The power-law relationship between width and discharge in the experiments (Fig. 4A) is similar to the relationship between channel width and catchment drainage area in the Roan Plateau, Colorado (SI section 5), where the stream power model has been shown to accurately predict the rate of knickpoint retreat (R = 1.37 × 10−8A0.54 m/yr; ref.5). Recent studies have suggested that the upstream bedload sediment flux is an important driver of knickpoint dynamics16,22,49,50, but this is an element not included in our simple experiments. In some natural settings, the unit bedload sediment flux will increase with catchment size due to the greater sediment source area associated with larger catchments (e.g. more hillslopes connected to the channel51, providing more ‘tools’ for abrasion27). We suggest that this relationship can, in locations where erosion is dominated by abrasion, result in an apparent drainage area dependency on knickpoint retreat rate as predicted by the stream power incision model (e.g., ref.5). However, this relationship does not always hold, due to sediment comminution with transport distance52, barriers affecting sediment transport (e.g., tectonic uplift in the Da’an River, Taiwan1) or the exhaustion of available sediment in postglacial landscapes (e.g. Scotland22). From our experimental data, and the demonstrated importance of the physical processes in driving knickpoint erosion in natural settings, we suggest that patterns of knickpoint retreat are a function of the erodibility of the bedrock substrate (Fig. 2) and the complex drivers controlling abrasion or plucking/toppling. Due to the ability of channels to self-regulate the bed shear stress through their geometry, we suggest that modelling knickpoint retreat using the discharge/drainage area as a key component fails to capture the complexities of the processes driving this landscape response mechanism.

Conclusions

Migrating knickpoints are key drivers of change within landscapes, because they are located at the dynamic boundary between a downstream reach that is in equilibrium with the new forcing conditions and an upstream reach that is yet to adjust. As such, accurate modelling of their behaviour is fundamentally important for understanding past, present and future landscape evolution. Here we demonstrate that the lithological strength is a strong control on the rate that knickpoints retreat upstream. Due to a self-regulatory mechanism of channel width to increased discharge, shear stress within the channel can remain constant, resulting in constant rates of knickpoint retreat over an order of magnitude of discharges. Thus, we suggest caution is required when using a simple scaling with drainage area or a uniform value of bedrock erodibility to interpret past knickpoint retreat as an indicator of past changes in external forcing on landscapes.

Methods

Experimental set-up

The experiments were carried out in the experimental modelling laboratory at Géosciences-Rennes, Université de Rennes 1, where previous microscale landscape evolution studies using silica cement have been undertaken32,33,34. The experiments presented here were carried out in a 0.65 × 0.3 × 0.15 m box flume, containing a homogenous substrate mix of 18% water, and different proportions of angular silica (D50 = 40 μm) and spherical silica beads (D50 = 40 μm). After mixing, the material was transferred into the box flume and homogenised using a high frequency concrete vibrator to re-liquefy the paste and remove any air trapped during the mixing process. The material was then left to settle for one hour before experiments began. At the end of the mixing process, the silica mixture was cohesive and water infiltration was negligible. SI section 1 contains more detail regarding the relative cohesion of the different mixes (Fig. S1), and demonstrates the relevance of the experiments to natural channels, including the demonstration of a power law relationship, with exponent 0.5, between the experimental channel width and discharge (Fig. S2).

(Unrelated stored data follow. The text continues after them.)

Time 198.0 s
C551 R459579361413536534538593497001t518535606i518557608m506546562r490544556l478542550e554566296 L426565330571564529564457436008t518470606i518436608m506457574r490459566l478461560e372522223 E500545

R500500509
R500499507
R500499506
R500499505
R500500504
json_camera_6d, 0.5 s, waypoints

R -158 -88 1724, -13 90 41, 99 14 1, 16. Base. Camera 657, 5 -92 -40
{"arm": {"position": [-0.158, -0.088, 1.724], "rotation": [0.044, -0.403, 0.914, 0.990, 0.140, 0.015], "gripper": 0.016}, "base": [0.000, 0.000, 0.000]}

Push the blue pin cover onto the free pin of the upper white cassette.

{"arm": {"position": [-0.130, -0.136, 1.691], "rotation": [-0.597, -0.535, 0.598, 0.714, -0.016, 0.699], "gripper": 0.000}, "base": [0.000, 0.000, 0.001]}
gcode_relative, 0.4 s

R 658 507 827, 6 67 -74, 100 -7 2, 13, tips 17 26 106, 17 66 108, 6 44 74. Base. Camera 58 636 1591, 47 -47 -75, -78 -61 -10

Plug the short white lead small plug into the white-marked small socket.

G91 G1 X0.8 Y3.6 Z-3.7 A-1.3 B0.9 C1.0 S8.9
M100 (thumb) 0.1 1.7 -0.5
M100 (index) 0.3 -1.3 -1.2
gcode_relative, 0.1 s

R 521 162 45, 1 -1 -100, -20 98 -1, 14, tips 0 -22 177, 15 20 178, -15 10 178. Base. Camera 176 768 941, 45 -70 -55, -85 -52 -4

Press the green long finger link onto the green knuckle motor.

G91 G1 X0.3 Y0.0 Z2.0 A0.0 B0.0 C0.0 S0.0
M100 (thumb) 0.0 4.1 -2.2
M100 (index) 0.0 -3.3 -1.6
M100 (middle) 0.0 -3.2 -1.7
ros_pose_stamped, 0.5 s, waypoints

A channel was cut (depth ~2 mm) into the top of the silica paste to focus the flow, and the slope of the flume was set to 4°. Initially, water was input into the channel at the required discharge (1.66–50 cm3/s, set within 2% by a regulated pump on the inflow pipe) and, in all except one set of experiments (with 27.3% beads), the water was run for enough time (>1 hour) for the channel width and slope to adjust to equilibrium conditions. After stable conditions had been reached in the equilibrium experiments, a 2 cm high vertical knickpoint was generated at the downstream end of the channel by dropping the height adjustable outlet (Fig. 2), to represent an instantaneous base level fall. After initial trials, 2 cm was chosen as an adequate balance between generating waterfall-like geometry and optimizing the number of base level drops achievable with the total volume of silica paste.

After the baselevel drop, the upstream knickpoint retreat was monitored using a terrestrial laser scanner (Leica Scanstation 2) programmed to collect a high resolution (sub millimetre) point cloud of the topography every 120 seconds. Additionally, a time lapse camera was mounted directly above the flume and collected imagery every 60 seconds. In some experiments, due to the cohesivity of the silica, the channel began to undercut the adjoining banks. This overhanging material was removed manually so the laser scanner could maintain line-of-sight with all parts of the channel bed (visible in Fig. 2A downstream of the knickpoint). In practice, this meant that no major bank collapse occurred in the channel, and the majority of the transported material comes from channel erosion at the knickpoint location. Bank collapse would only occur downstream of the knickpoints due to elevation change, so the manual removal of bank material will not have impacted the results for knickpoint retreat presented here. Data processing, extraction and analysis of the point clouds were carried out using the open source software CloudCompare 2.753.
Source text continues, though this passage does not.